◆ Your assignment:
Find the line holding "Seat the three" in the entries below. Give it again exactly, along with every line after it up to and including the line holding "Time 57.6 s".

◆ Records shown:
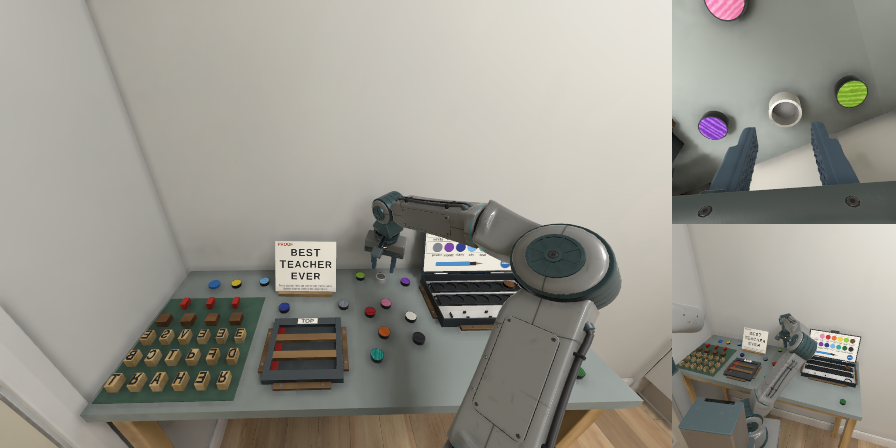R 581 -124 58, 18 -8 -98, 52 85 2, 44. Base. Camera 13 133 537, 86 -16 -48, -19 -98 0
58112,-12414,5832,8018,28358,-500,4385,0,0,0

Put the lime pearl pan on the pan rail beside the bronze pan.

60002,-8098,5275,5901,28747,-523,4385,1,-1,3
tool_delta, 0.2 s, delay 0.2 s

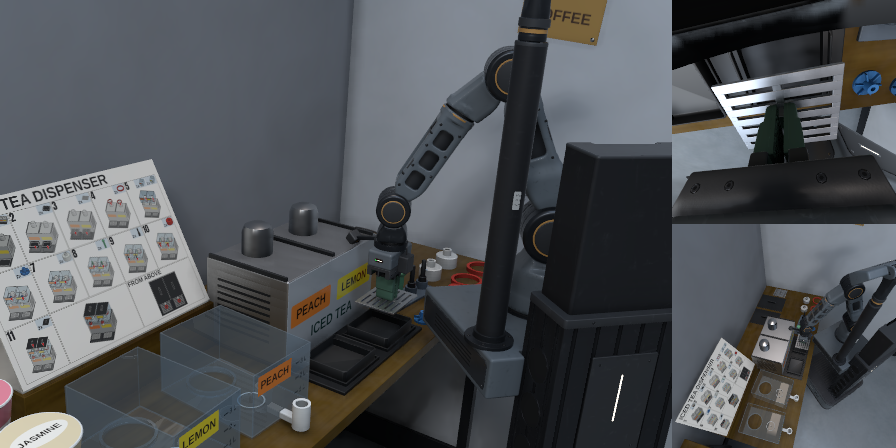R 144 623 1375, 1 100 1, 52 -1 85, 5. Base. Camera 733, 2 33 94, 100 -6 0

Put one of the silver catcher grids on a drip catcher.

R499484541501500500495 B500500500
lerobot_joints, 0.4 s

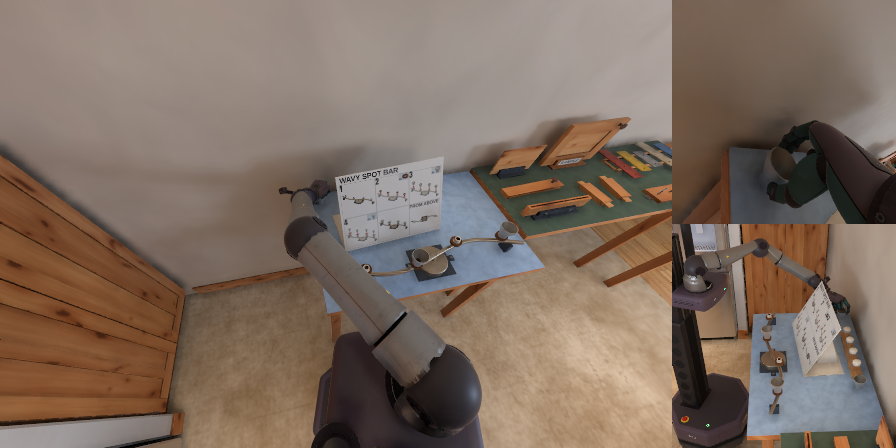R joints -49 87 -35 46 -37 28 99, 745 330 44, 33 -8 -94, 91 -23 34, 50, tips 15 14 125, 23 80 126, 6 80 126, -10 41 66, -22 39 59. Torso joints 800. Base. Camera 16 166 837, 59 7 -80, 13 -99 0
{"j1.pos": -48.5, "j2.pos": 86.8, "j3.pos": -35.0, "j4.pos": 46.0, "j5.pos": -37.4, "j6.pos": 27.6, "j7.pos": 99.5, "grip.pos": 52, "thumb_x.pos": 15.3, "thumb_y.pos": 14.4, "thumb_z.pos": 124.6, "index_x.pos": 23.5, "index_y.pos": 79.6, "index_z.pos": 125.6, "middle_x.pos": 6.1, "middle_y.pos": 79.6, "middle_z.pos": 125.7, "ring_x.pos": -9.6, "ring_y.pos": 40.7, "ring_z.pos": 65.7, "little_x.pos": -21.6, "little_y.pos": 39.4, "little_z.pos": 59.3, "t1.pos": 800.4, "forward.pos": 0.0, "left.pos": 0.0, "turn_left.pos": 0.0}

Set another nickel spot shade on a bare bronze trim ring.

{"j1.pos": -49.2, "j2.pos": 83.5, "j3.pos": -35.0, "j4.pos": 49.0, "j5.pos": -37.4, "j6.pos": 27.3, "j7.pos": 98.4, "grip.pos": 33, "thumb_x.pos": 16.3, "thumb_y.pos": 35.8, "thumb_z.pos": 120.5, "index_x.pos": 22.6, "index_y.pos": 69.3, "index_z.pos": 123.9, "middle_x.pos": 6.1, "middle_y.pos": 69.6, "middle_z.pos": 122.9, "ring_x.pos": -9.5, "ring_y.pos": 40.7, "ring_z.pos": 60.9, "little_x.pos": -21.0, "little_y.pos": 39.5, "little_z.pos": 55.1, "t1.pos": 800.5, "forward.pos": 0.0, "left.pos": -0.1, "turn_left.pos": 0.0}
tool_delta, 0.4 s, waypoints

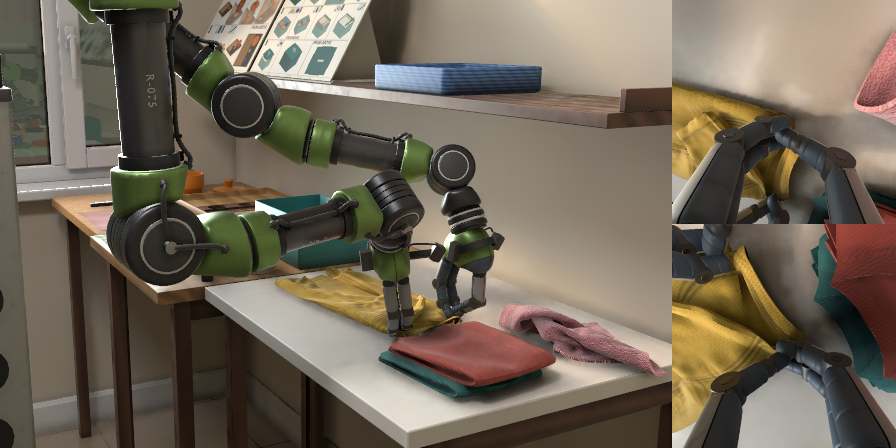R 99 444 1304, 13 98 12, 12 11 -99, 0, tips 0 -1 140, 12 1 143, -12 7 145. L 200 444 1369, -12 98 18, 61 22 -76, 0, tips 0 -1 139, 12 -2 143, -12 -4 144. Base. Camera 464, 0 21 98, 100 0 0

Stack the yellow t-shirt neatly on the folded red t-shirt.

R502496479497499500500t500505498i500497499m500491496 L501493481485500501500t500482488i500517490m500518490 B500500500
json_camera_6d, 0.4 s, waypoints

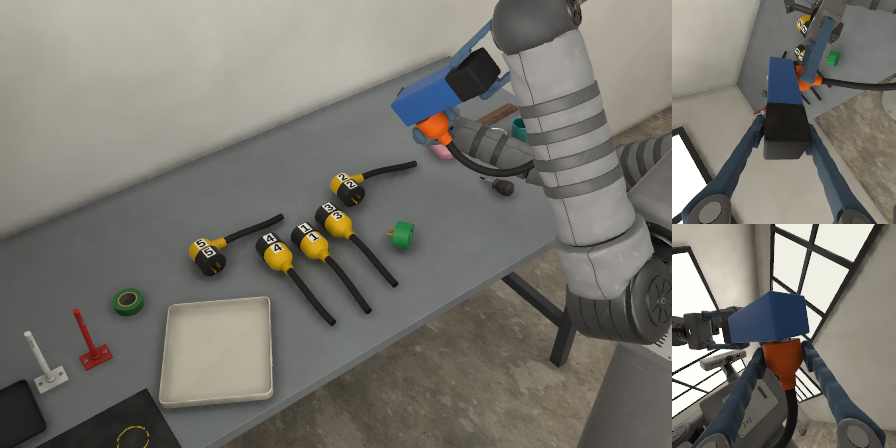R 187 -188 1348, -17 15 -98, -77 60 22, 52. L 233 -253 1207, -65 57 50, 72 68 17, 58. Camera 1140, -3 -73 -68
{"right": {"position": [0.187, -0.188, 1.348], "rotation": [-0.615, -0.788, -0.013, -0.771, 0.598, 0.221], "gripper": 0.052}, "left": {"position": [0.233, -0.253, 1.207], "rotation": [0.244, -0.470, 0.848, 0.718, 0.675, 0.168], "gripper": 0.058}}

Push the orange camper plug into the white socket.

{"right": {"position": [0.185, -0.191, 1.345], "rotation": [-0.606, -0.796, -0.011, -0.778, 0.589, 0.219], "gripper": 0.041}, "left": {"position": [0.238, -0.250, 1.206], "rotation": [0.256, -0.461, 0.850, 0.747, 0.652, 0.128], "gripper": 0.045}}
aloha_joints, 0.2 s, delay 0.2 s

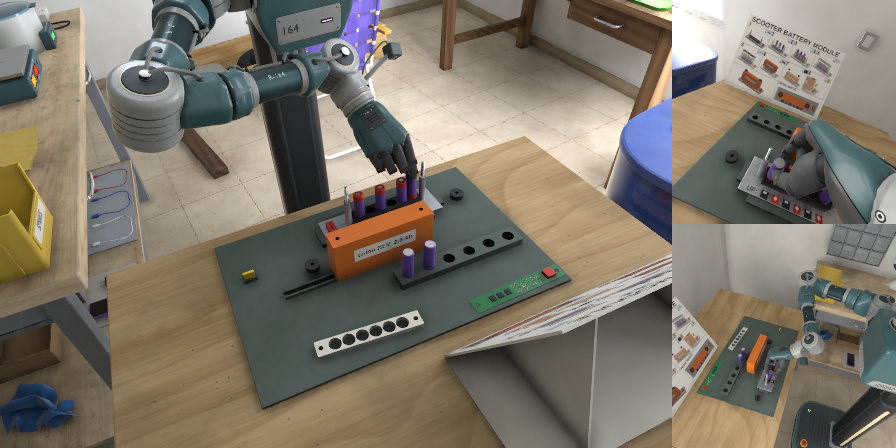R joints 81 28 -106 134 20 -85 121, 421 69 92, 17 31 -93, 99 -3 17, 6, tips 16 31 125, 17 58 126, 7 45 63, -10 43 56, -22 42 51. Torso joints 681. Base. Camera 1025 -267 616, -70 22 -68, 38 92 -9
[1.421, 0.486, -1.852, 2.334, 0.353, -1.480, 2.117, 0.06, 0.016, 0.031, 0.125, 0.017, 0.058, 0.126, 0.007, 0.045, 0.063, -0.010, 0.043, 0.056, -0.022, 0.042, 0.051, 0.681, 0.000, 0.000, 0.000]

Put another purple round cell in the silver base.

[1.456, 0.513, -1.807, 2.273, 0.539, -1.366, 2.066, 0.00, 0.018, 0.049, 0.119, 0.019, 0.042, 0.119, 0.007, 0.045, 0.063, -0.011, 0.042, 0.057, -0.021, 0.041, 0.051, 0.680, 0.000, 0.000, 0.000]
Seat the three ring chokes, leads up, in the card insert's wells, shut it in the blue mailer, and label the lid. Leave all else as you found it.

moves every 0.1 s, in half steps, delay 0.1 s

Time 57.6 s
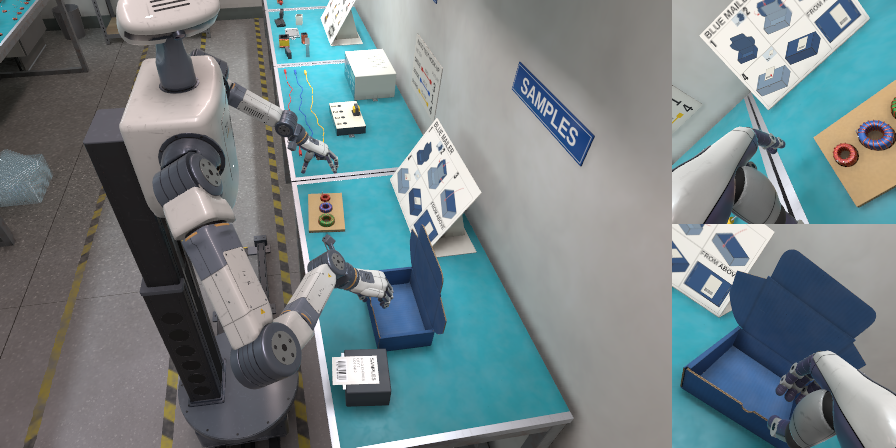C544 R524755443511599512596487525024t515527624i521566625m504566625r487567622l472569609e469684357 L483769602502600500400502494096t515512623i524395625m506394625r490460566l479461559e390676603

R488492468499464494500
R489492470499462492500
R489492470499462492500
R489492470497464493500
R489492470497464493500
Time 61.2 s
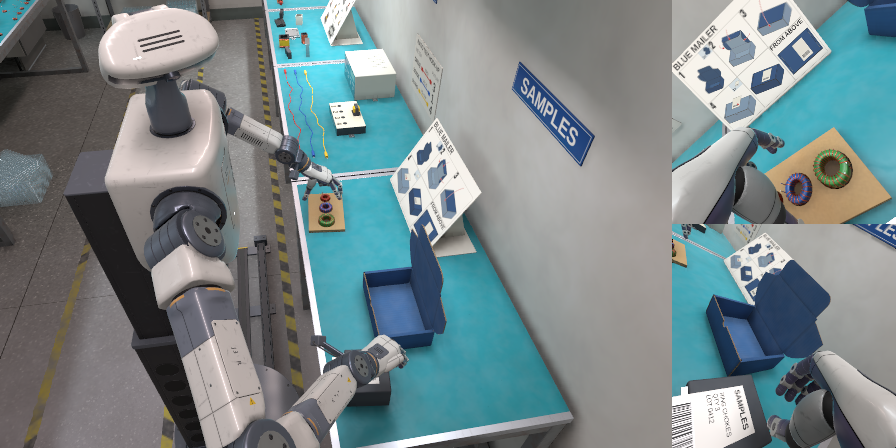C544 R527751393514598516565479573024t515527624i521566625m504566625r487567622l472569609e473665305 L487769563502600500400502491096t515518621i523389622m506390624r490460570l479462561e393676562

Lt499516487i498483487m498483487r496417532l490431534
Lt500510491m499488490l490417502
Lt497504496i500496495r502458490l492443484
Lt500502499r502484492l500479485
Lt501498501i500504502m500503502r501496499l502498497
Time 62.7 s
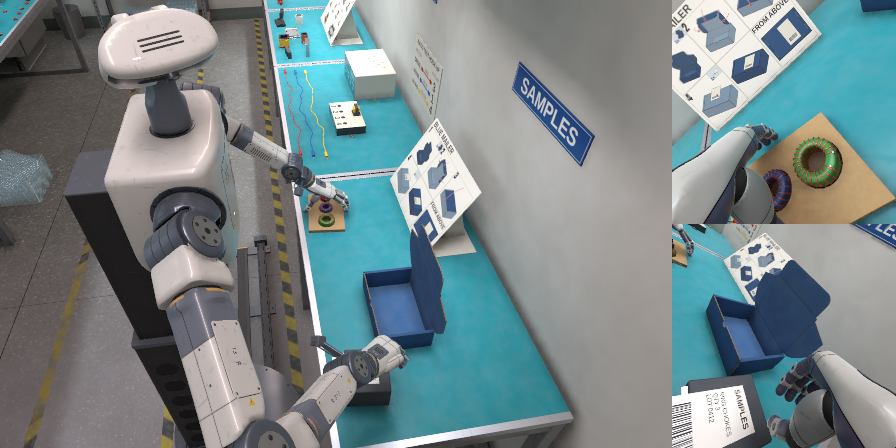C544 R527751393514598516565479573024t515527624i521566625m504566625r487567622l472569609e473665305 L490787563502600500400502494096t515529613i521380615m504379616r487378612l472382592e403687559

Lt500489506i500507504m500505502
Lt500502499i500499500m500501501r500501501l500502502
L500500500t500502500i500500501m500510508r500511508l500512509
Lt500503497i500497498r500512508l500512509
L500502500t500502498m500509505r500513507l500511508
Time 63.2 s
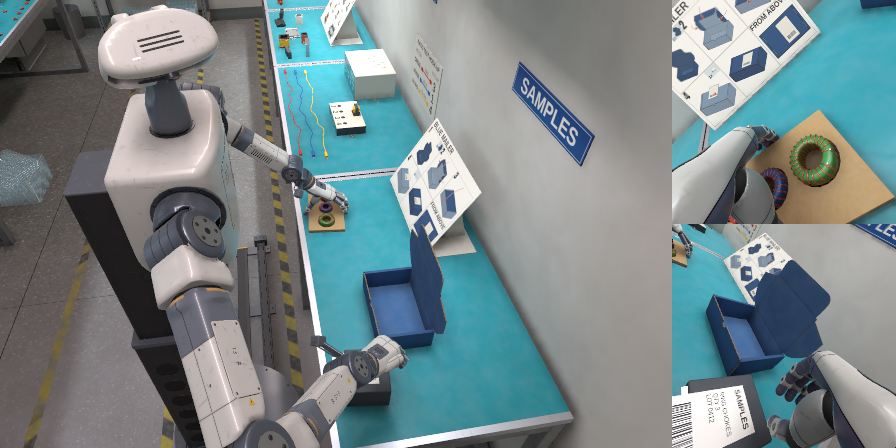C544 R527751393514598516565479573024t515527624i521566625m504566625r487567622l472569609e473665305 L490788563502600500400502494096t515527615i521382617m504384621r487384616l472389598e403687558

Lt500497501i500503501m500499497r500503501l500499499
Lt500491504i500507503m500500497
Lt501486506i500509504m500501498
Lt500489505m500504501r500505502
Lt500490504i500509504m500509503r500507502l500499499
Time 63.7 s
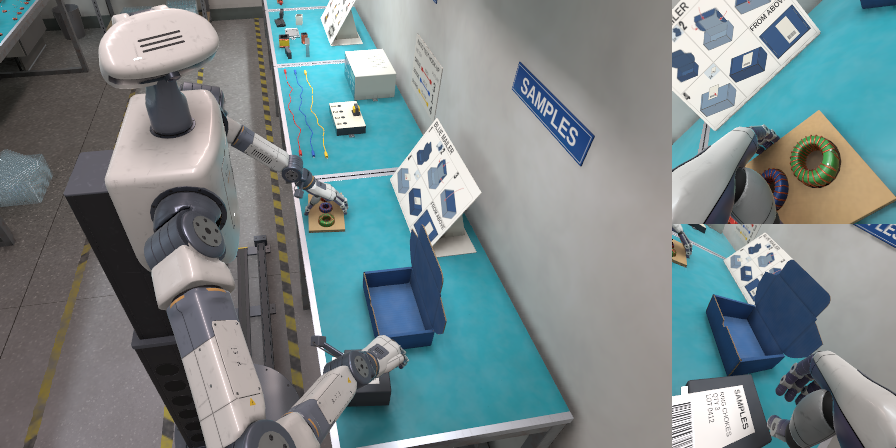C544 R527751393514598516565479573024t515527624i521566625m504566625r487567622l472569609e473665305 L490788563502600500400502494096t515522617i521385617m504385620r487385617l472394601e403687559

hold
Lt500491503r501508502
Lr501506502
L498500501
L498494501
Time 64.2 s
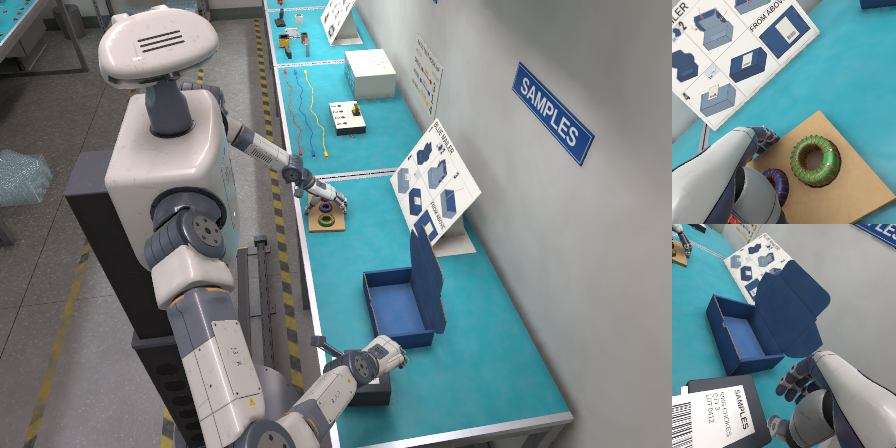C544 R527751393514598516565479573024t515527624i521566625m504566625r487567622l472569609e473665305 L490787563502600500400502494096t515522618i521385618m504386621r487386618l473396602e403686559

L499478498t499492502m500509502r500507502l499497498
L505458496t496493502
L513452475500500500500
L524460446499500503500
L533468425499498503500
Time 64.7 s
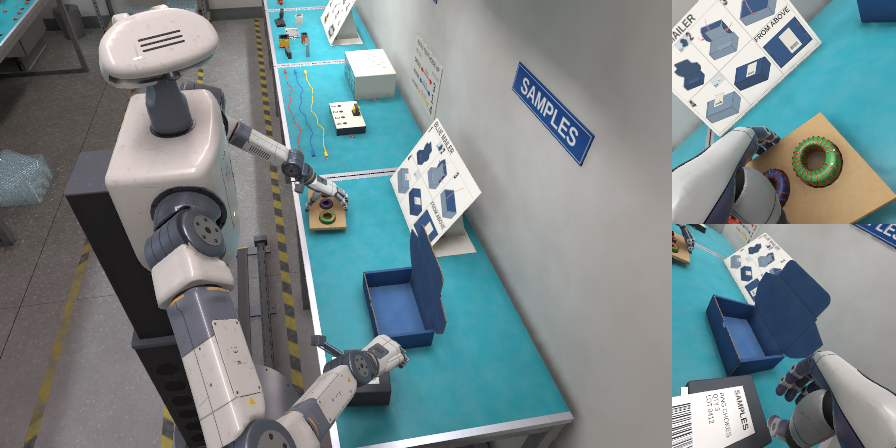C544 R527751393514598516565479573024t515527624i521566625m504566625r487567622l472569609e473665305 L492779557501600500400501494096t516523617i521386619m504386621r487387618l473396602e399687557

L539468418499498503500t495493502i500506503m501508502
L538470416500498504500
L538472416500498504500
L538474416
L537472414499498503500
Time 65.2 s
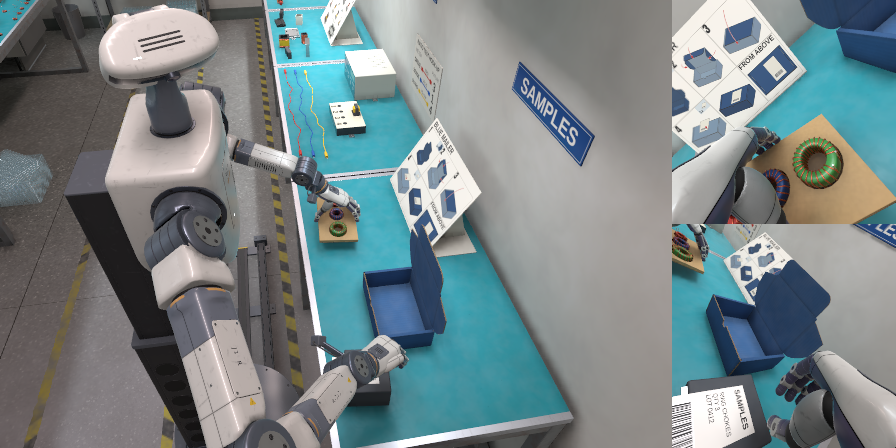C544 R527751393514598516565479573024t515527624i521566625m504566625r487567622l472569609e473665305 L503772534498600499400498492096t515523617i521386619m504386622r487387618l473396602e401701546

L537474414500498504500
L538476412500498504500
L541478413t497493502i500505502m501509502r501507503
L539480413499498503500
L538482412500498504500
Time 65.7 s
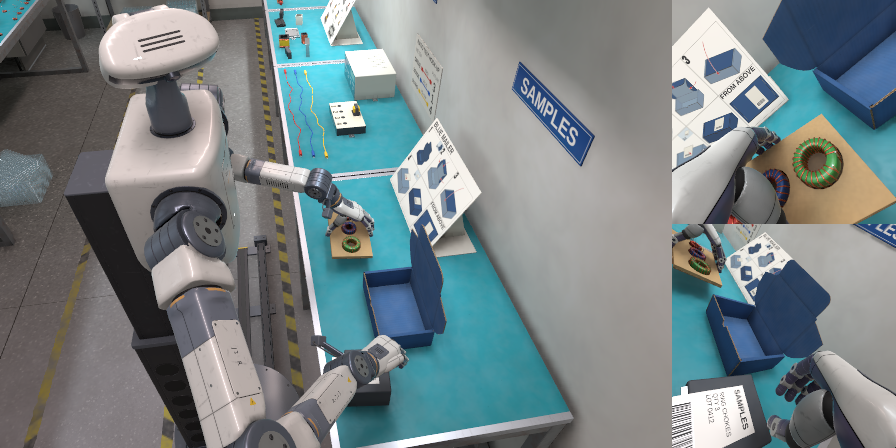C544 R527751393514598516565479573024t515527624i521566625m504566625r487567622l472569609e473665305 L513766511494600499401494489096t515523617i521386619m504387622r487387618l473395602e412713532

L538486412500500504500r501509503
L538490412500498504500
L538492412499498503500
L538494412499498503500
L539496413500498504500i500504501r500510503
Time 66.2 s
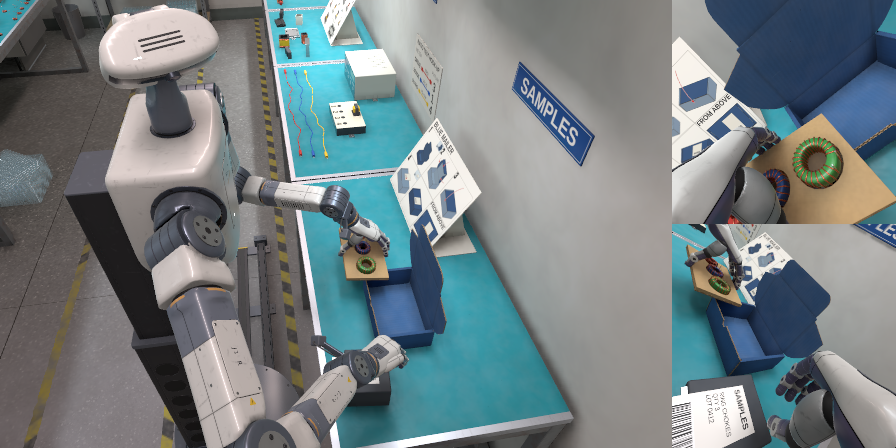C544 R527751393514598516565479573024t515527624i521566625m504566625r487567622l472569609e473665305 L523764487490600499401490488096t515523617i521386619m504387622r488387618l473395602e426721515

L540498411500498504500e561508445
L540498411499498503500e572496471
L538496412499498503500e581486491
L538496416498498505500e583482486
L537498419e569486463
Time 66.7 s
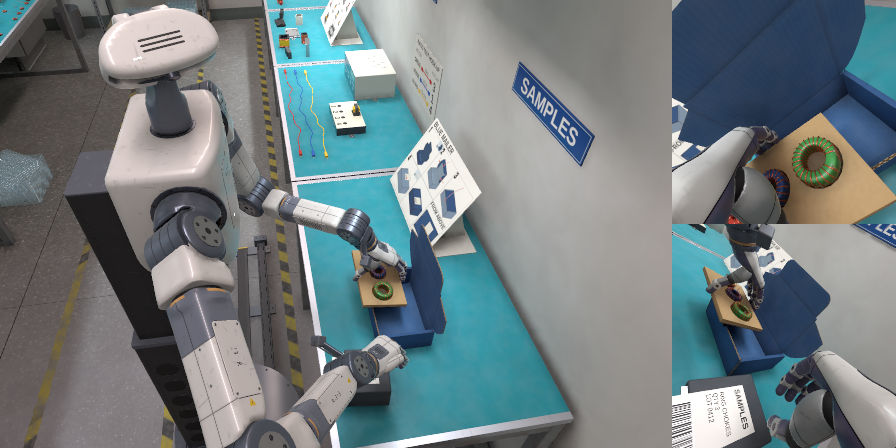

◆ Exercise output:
Seat the three ring chokes, leads up, in the card insert's wells, shut it in the blue mailer, and label the lid. Leave all else as you found it.

moves every 0.1 s, in half steps, delay 0.1 s

Time 57.6 s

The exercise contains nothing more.